Neste cinquentenário do golpe militar de 1964, que deu início ao regime que perdurou por mais de 20 anos no país, com restrição a direitos políticos e individuais, perseguição política, mortes, torturas e outras barbáries, decidimos fazer um especial a respeito do tratamento dado aos indígenas pelo regime militar, assunto ainda não suficiente explorado e que traz consequências na ocupação e exploração da Amazônia até os presentes dias.
Muito se fala a respeito dos presos políticos, de muitos brasileiros que foram perseguidos, torturados e exilados. Entretanto, grande parte do público desconhece denúncias como as de Tiuré, ex-funcionário da FUNAI, de etnia potiguara, que teve que se exilar no Canadá em razão de perseguições dos militares: “Pode parecer irônico falar isso, mas a repressão, as torturas, as atrocidades cometidas no meio urbano parecem maior, parecem que doeram mais do que as que foram cometidas contra os índios. Hoje se fala em 400 desparecidos nas cidades, mas nós podemos falar em cinco mil desaparecidos indígenas, porque houve extermínio sistemático de aldeias. Era uma política de estado.”
A emblemática declaração do coronel Carlos Aloysio Weber, ex-comandante do 5° Batalhão de Engenharia e Construção, confirma o tom de como a ditadura lidou com as questões ambiental e indígena na Amazônia: “Como você pensa que nós fizemos 800 quilômetros de estrada? Pedindo licença, chê? Usamos a mesma tática dos portugueses, que não pediam licença aos espanhóis para cruzar a linha de Tordesilhas. Se tudo o que fizemos não tivesse dado certo, eu estaria na cadeia, velho.”

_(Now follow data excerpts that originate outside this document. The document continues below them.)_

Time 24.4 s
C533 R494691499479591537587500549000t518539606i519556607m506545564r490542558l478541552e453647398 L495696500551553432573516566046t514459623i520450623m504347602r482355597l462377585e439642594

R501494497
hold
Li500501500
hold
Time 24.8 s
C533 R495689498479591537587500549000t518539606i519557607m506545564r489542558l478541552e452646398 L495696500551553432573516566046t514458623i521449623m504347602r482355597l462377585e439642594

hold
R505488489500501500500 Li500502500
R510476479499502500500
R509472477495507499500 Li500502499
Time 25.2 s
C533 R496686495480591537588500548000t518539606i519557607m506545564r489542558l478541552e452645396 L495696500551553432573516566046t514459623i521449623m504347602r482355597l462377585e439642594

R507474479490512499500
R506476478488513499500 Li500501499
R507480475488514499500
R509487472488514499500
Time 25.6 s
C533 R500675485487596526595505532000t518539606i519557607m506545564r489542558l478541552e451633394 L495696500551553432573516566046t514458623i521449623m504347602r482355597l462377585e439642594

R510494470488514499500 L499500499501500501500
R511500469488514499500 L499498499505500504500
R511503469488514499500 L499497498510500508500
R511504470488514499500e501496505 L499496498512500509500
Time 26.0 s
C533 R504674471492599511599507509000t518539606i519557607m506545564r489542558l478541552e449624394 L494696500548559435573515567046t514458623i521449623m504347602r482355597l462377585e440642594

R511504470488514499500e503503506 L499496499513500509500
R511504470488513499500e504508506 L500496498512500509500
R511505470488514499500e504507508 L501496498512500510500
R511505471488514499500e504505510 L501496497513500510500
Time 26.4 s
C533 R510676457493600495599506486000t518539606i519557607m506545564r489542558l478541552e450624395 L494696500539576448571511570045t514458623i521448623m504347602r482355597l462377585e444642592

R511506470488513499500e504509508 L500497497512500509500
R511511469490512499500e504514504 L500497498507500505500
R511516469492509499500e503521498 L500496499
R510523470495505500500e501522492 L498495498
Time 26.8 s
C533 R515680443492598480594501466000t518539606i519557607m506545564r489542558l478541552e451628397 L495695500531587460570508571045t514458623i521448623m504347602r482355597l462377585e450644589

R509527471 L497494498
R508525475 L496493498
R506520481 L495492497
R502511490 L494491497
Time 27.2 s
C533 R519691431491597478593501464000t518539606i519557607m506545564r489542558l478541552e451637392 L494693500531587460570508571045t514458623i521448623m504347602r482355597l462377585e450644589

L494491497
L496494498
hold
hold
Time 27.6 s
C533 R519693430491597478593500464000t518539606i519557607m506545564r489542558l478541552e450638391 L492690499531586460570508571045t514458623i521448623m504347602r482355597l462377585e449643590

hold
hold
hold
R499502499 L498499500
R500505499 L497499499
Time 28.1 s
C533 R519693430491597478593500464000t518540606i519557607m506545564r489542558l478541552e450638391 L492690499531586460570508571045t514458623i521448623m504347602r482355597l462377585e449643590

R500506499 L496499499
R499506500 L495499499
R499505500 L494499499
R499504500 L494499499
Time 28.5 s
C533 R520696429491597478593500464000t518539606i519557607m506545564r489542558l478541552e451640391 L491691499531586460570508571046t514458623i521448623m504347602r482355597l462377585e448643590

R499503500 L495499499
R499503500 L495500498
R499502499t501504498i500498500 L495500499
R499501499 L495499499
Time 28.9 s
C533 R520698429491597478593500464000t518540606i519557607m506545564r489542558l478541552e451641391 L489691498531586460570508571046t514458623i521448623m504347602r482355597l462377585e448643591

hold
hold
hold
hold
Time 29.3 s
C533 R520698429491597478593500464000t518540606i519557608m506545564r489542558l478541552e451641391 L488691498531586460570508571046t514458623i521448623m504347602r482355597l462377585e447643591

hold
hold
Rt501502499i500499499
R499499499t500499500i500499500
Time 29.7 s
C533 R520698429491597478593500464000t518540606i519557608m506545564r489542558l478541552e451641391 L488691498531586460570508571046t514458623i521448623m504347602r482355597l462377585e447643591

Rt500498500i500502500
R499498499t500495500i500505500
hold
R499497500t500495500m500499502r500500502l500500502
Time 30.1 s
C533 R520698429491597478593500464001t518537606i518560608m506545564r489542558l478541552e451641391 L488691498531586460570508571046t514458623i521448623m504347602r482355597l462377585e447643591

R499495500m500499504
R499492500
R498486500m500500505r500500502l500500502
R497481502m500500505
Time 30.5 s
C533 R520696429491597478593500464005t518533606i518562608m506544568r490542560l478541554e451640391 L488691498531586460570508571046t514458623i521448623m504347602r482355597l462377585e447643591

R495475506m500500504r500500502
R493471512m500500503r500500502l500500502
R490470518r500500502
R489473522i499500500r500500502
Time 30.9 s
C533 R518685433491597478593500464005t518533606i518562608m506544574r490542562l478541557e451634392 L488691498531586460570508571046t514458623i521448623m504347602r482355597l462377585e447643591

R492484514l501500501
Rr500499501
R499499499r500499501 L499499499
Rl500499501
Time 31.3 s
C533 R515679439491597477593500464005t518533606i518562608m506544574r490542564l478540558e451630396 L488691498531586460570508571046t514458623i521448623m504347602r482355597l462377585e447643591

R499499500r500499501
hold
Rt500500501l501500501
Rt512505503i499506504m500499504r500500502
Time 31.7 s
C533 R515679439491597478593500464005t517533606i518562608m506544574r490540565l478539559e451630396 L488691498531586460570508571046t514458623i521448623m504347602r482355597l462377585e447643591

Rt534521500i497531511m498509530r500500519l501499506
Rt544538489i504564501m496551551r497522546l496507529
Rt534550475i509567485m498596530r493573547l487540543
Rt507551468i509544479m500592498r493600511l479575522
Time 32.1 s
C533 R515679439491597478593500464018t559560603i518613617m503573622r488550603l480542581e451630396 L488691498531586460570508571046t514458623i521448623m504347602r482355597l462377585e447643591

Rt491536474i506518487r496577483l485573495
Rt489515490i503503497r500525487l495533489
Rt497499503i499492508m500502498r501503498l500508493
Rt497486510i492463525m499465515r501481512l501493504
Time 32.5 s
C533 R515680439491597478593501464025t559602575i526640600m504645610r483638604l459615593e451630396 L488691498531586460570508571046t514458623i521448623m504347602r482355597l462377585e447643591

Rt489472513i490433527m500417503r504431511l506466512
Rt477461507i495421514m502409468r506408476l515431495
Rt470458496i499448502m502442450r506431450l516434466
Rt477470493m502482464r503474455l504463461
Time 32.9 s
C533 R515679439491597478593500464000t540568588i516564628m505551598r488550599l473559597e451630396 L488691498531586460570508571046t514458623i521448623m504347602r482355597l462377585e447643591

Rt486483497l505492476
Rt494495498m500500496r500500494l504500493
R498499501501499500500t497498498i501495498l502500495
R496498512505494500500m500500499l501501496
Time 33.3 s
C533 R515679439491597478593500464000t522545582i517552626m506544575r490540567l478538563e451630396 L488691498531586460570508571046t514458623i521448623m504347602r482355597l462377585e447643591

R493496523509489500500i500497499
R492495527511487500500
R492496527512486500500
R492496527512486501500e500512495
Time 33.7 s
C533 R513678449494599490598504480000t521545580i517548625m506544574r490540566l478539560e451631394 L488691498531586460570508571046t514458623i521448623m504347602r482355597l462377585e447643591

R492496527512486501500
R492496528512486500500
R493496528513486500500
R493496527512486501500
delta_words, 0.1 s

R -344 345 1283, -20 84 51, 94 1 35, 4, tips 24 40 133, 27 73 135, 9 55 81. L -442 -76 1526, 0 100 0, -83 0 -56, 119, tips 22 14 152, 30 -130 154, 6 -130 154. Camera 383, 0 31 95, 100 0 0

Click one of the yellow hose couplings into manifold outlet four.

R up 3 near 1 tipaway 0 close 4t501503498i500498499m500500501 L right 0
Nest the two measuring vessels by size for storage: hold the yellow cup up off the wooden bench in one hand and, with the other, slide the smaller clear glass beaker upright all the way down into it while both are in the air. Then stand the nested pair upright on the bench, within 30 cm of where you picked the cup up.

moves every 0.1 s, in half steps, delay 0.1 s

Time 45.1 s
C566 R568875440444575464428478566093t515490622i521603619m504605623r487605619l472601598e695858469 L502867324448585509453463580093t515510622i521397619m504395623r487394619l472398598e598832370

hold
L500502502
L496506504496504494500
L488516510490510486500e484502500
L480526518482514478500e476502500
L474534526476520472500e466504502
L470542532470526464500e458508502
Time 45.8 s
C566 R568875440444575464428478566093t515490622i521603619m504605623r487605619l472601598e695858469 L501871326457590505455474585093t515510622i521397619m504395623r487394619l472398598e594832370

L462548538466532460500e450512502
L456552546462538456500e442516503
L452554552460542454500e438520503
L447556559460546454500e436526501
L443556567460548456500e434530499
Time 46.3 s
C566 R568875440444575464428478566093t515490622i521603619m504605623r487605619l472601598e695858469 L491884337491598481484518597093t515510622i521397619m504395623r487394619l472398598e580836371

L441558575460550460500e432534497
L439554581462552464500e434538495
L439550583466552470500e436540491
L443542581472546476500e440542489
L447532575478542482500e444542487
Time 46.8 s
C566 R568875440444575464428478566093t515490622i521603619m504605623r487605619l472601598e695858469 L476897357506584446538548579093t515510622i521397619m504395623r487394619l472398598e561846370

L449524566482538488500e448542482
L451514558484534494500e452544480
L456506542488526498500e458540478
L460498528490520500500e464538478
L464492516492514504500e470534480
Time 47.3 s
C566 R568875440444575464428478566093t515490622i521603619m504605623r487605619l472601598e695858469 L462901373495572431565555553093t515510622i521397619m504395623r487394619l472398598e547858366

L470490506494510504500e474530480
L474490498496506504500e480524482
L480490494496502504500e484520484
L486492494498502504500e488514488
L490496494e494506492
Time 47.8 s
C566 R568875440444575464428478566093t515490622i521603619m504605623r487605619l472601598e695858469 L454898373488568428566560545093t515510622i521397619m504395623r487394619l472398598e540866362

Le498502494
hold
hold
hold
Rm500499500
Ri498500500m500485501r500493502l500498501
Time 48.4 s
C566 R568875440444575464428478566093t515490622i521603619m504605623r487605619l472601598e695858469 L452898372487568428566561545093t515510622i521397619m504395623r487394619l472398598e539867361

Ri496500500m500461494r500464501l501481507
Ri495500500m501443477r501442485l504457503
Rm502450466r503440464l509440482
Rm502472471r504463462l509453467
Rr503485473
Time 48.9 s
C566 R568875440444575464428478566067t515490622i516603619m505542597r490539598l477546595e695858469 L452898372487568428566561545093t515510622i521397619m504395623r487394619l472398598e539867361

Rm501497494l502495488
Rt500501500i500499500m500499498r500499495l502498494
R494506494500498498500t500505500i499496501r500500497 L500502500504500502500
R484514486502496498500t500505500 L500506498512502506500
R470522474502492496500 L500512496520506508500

A declaração do coronel revela ainda o ‘DNA’ da política levada a cabo pelos militares na Amazônia, que, segundo apura a Comissão da Verdade, sugere a ocorrência de genocídio. Obviamente descendente do modelo colonialista português, infelizmente ainda se pode encontrar esse ‘DNA’ em muitos dos projetos desenvolvimentistas na região. Lamentavelmente, obras como as da usina hidrelétrica de Belo Monte, não têm seguido os trâmites legais de consulta e indenização prévias aos povos indígenas afetados.
Também a Petrobras foi acusada de atividades irregulares, sem consulta aos povos indígenas ou mesmo informação à FUNAI, na bacia do rio Tapauá, no estado do Amazonas, com a instalação de 15 balsas com geradores de alta capacidade, dutos e máquinas de mineração.
Perguntada sobre a recente exploração da Petrobras na bacia do rio Tapauá, a ANP, Agência Nacional do Petróleo, afirmou que “nenhuma exploração de petróleo e gás fora anunciada ou autorizada por esta agência naquela região.”
Talvez não seja nem mesmo possível para o Brasil resgatar suas dívidas com os povos indígenas. Para fazê-lo, deverá não apenas dissecar e reparar as atrocidades cometidas durante a ditadura militar. Deverá forçosamente buscar um novo modelo, uma nova forma de se relacionar com esses povos, que não reverbere os conflitos colonizador/colonizado que têm persistido há mais de quinhentos anos. Deve desistir de colonizar a Amazônia, aprendendo a conciliar o desenvolvimento, necessário para a melhoria de vida do povo, com um misto de ocupação e preservação onde haja respeito a seus povos e ao meio ambiente.